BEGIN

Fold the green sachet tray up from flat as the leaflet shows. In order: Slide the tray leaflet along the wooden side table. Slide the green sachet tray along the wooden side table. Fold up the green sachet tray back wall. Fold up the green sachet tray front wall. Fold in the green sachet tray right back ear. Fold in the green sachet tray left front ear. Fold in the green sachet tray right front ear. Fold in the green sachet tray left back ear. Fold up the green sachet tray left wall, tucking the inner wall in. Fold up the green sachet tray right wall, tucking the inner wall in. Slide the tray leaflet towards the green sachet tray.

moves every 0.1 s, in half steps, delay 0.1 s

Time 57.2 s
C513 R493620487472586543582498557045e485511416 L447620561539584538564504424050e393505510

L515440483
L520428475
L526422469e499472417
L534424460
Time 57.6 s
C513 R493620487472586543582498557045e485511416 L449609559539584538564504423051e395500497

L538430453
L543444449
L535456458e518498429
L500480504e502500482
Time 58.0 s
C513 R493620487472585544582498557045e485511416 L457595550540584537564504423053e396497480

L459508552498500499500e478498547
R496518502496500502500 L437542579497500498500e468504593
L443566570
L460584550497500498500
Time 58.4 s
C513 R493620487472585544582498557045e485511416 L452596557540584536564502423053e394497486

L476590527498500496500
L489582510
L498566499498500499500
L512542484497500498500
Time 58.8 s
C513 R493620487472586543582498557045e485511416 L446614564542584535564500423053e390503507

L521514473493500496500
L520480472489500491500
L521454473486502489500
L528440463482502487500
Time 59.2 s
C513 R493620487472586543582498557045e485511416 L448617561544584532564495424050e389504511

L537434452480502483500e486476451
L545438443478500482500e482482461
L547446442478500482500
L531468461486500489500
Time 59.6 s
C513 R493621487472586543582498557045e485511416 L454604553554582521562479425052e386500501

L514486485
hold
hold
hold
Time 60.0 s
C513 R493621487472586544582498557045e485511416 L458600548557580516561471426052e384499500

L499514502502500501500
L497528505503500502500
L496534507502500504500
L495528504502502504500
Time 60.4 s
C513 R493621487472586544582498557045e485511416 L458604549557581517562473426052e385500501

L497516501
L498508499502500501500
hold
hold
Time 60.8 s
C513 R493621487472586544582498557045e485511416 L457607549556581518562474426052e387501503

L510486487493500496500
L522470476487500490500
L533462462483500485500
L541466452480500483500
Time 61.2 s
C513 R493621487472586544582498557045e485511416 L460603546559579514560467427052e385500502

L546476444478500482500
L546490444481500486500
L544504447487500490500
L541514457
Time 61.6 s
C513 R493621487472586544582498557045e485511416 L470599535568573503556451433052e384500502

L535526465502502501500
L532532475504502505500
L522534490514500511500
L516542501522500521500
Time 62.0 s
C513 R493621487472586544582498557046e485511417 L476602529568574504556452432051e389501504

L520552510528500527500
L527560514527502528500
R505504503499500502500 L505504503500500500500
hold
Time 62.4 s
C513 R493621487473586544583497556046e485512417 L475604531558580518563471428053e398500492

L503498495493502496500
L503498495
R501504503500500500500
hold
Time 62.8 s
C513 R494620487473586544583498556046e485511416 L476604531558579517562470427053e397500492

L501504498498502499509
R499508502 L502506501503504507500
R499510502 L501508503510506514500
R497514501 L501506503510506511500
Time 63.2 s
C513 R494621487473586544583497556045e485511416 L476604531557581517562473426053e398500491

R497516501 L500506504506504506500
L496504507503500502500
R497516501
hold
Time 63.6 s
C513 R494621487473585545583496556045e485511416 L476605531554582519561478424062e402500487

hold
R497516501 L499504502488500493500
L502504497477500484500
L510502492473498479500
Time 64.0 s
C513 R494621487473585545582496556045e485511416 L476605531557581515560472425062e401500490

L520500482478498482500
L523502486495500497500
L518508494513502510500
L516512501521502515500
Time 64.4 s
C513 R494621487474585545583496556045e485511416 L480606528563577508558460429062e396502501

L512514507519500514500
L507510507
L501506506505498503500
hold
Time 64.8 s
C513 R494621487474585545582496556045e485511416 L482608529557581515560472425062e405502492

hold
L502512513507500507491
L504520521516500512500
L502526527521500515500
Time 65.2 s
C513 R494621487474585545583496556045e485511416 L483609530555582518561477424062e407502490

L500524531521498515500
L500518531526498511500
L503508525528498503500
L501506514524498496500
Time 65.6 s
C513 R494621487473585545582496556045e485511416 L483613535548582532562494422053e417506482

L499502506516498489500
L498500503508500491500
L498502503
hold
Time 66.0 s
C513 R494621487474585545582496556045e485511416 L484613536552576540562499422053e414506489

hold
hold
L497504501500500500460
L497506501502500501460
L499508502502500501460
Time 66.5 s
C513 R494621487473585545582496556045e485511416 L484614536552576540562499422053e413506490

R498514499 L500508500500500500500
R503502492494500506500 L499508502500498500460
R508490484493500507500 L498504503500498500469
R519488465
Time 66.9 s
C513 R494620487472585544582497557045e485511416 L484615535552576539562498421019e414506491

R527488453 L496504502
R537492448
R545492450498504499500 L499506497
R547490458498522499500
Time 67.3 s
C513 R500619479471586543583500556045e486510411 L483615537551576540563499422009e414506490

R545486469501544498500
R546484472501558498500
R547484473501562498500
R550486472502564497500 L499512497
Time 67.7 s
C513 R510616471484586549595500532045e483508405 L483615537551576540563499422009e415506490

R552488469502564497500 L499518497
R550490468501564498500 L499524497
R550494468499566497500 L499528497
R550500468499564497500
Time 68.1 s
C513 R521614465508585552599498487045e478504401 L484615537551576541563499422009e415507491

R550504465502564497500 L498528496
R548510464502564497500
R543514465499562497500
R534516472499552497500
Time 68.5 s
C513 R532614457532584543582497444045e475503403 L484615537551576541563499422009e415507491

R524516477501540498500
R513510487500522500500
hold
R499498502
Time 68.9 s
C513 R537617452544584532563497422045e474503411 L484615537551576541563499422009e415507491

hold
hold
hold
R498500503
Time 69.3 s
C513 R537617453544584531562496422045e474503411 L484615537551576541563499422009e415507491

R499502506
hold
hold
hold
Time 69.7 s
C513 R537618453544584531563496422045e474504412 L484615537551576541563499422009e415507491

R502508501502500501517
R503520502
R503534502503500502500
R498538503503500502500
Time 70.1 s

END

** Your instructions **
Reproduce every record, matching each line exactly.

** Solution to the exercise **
Fold the green sachet tray up from flat as the leaflet shows. In order: Slide the tray leaflet along the wooden side table. Slide the green sachet tray along the wooden side table. Fold up the green sachet tray back wall. Fold up the green sachet tray front wall. Fold in the green sachet tray right back ear. Fold in the green sachet tray left front ear. Fold in the green sachet tray right front ear. Fold in the green sachet tray left back ear. Fold up the green sachet tray left wall, tucking the inner wall in. Fold up the green sachet tray right wall, tucking the inner wall in. Slide the tray leaflet towards the green sachet tray.

moves every 0.1 s, in half steps, delay 0.1 s

Time 57.2 s
C513 R493620487472586543582498557045e485511416 L447620561539584538564504424050e393505510

L515440483
L520428475
L526422469e499472417
L534424460
Time 57.6 s
C513 R493620487472586543582498557045e485511416 L449609559539584538564504423051e395500497

L538430453
L543444449
L535456458e518498429
L500480504e502500482
Time 58.0 s
C513 R493620487472585544582498557045e485511416 L457595550540584537564504423053e396497480

L459508552498500499500e478498547
R496518502496500502500 L437542579497500498500e468504593
L443566570
L460584550497500498500
Time 58.4 s
C513 R493620487472585544582498557045e485511416 L452596557540584536564502423053e394497486

L476590527498500496500
L489582510
L498566499498500499500
L512542484497500498500
Time 58.8 s
C513 R493620487472586543582498557045e485511416 L446614564542584535564500423053e390503507

L521514473493500496500
L520480472489500491500
L521454473486502489500
L528440463482502487500
Time 59.2 s
C513 R493620487472586543582498557045e485511416 L448617561544584532564495424050e389504511

L537434452480502483500e486476451
L545438443478500482500e482482461
L547446442478500482500
L531468461486500489500
Time 59.6 s
C513 R493621487472586543582498557045e485511416 L454604553554582521562479425052e386500501

L514486485
hold
hold
hold
Time 60.0 s
C513 R493621487472586544582498557045e485511416 L458600548557580516561471426052e384499500

L499514502502500501500
L497528505503500502500
L496534507502500504500
L495528504502502504500
Time 60.4 s
C513 R493621487472586544582498557045e485511416 L458604549557581517562473426052e385500501

L497516501
L498508499502500501500
hold
hold
Time 60.8 s
C513 R493621487472586544582498557045e485511416 L457607549556581518562474426052e387501503

L510486487493500496500
L522470476487500490500
L533462462483500485500
L541466452480500483500
Time 61.2 s
C513 R493621487472586544582498557045e485511416 L460603546559579514560467427052e385500502

L546476444478500482500
L546490444481500486500
L544504447487500490500
L541514457
Time 61.6 s
C513 R493621487472586544582498557045e485511416 L470599535568573503556451433052e384500502

L535526465502502501500
L532532475504502505500
L522534490514500511500
L516542501522500521500
Time 62.0 s
C513 R493621487472586544582498557046e485511417 L476602529568574504556452432051e389501504

L520552510528500527500
L527560514527502528500
R505504503499500502500 L505504503500500500500
hold
Time 62.4 s
C513 R493621487473586544583497556046e485512417 L475604531558580518563471428053e398500492

L503498495493502496500
L503498495
R501504503500500500500
hold
Time 62.8 s
C513 R494620487473586544583498556046e485511416 L476604531558579517562470427053e397500492

L501504498498502499509
R499508502 L502506501503504507500
R499510502 L501508503510506514500
R497514501 L501506503510506511500
Time 63.2 s
C513 R494621487473586544583497556045e485511416 L476604531557581517562473426053e398500491

R497516501 L500506504506504506500
L496504507503500502500
R497516501
hold
Time 63.6 s
C513 R494621487473585545583496556045e485511416 L476605531554582519561478424062e402500487

hold
R497516501 L499504502488500493500
L502504497477500484500
L510502492473498479500
Time 64.0 s
C513 R494621487473585545582496556045e485511416 L476605531557581515560472425062e401500490

L520500482478498482500
L523502486495500497500
L518508494513502510500
L516512501521502515500
Time 64.4 s
C513 R494621487474585545583496556045e485511416 L480606528563577508558460429062e396502501

L512514507519500514500
L507510507
L501506506505498503500
hold
Time 64.8 s
C513 R494621487474585545582496556045e485511416 L482608529557581515560472425062e405502492

hold
L502512513507500507491
L504520521516500512500
L502526527521500515500
Time 65.2 s
C513 R494621487474585545583496556045e485511416 L483609530555582518561477424062e407502490

L500524531521498515500
L500518531526498511500
L503508525528498503500
L501506514524498496500
Time 65.6 s
C513 R494621487473585545582496556045e485511416 L483613535548582532562494422053e417506482

L499502506516498489500
L498500503508500491500
L498502503
hold
Time 66.0 s
C513 R494621487474585545582496556045e485511416 L484613536552576540562499422053e414506489

hold
hold
L497504501500500500460
L497506501502500501460
L499508502502500501460
Time 66.5 s
C513 R494621487473585545582496556045e485511416 L484614536552576540562499422053e413506490

R498514499 L500508500500500500500
R503502492494500506500 L499508502500498500460
R508490484493500507500 L498504503500498500469
R519488465
Time 66.9 s
C513 R494620487472585544582497557045e485511416 L484615535552576539562498421019e414506491

R527488453 L496504502
R537492448
R545492450498504499500 L499506497
R547490458498522499500
Time 67.3 s
C513 R500619479471586543583500556045e486510411 L483615537551576540563499422009e414506490

R545486469501544498500
R546484472501558498500
R547484473501562498500
R550486472502564497500 L499512497
Time 67.7 s
C513 R510616471484586549595500532045e483508405 L483615537551576540563499422009e415506490

R552488469502564497500 L499518497
R550490468501564498500 L499524497
R550494468499566497500 L499528497
R550500468499564497500
Time 68.1 s
C513 R521614465508585552599498487045e478504401 L484615537551576541563499422009e415507491

R550504465502564497500 L498528496
R548510464502564497500
R543514465499562497500
R534516472499552497500
Time 68.5 s
C513 R532614457532584543582497444045e475503403 L484615537551576541563499422009e415507491

R524516477501540498500
R513510487500522500500
hold
R499498502
Time 68.9 s
C513 R537617452544584532563497422045e474503411 L484615537551576541563499422009e415507491

hold
hold
hold
R498500503
Time 69.3 s
C513 R537617453544584531562496422045e474503411 L484615537551576541563499422009e415507491

R499502506
hold
hold
hold
Time 69.7 s
C513 R537618453544584531563496422045e474504412 L484615537551576541563499422009e415507491

R502508501502500501517
R503520502
R503534502503500502500
R498538503503500502500
Time 70.1 s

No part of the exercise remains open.